Should all agreements contain an arbitration Clause?

Not all disputes should be arbitrated and it may contraindicative for some parties depending upon the nature of their business and the circumstances in which the dispute arises.
That said, for every contract that is entered an organisation; corporation or state should consider whether the contract ought to contain a dispute resolution clause, and, if so, the structure of that clause.
It is particularly important for a dispute resolution clause to be considered if:

  • The parties to the contract; or
  • The object of the contract; or
  • The assets, tangible or intangible; infrastructure or other assets of an organisation or corporation, are in different jurisdictions or whether the potential disputes may raise complex technical issues.

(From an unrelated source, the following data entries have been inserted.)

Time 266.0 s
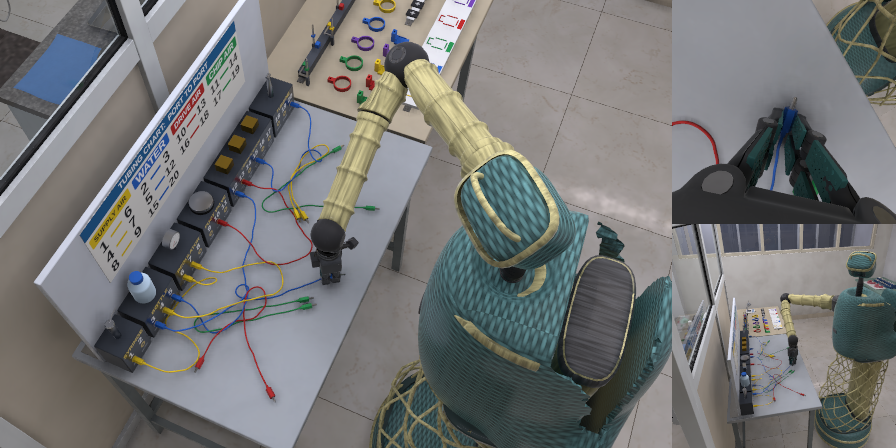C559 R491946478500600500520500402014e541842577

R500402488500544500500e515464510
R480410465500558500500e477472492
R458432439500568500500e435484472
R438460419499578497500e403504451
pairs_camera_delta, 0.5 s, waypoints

If, for instance, the object of the contract is to deliver fertiliser by ship from China to Nepal and the vendor is in Hong Kong, the matter of which law is to apply becomes critical. If a dispute resolution clause is inserted, it should express the law that is to apply to the disputes arising under the contract because, potentially, Chinese, Nepalese or Hong Kong law could apply to the contract, depending upon where a number of events occurred. Disputes under a contract such as this example are ideally suited to ADR, and particularly to arbitration.

Whether arbitration is a suitable process to resolve a dispute is dependent upon the objective of the parties to the contract, which in turn is dependent upon a number of factors, including:

  1. the nature of the relationship between the parties; ie whether it is an ongoing relationship;
  2. the type of contract; ie the purpose of the contract and whether it is for the ongoing provision of goods and services, such as a construction or consulting contract;
  3. when a dispute is likely to arise; ie at the inception of the contract; during the contract or at its conclusion;
  4. the extent to which the parties seek to preserve the commercial relationship between them;
  5. the type of relief likely to be sought by the injured party; eg damages; performance of the terms of the contract or rectification of work performed under the contract;
  6. the purpose of the contract; ie whether it is for the supply of goods and services or a free trade agreement that provides for arbitration in the occasion of certain events occurring.

In order to consider whether to insert an ADR and particularly an arbitration clause into a contract, the following aspects of arbitration should be considered.

While are some of the trends and developments you see ahead in the international arbitration area?

India will continue to become more international arbitration friendly by:

  1. creating rules which address the issue of delay in delivering arbitral awards;
  2. the issue of increased costs.

The more arbitration friendly states become, the greater the prospect of international capital provider finding a country to be a more attractive place for investment. 

The international arbitration community is addressing the issues of delay and cost with a view to making arbitration more attractive.

The future trends seem to be one of increasing efficiency, demonstrated by the opening of the Singapore International Commercial Arbitration Court and a similar facility in Dubai.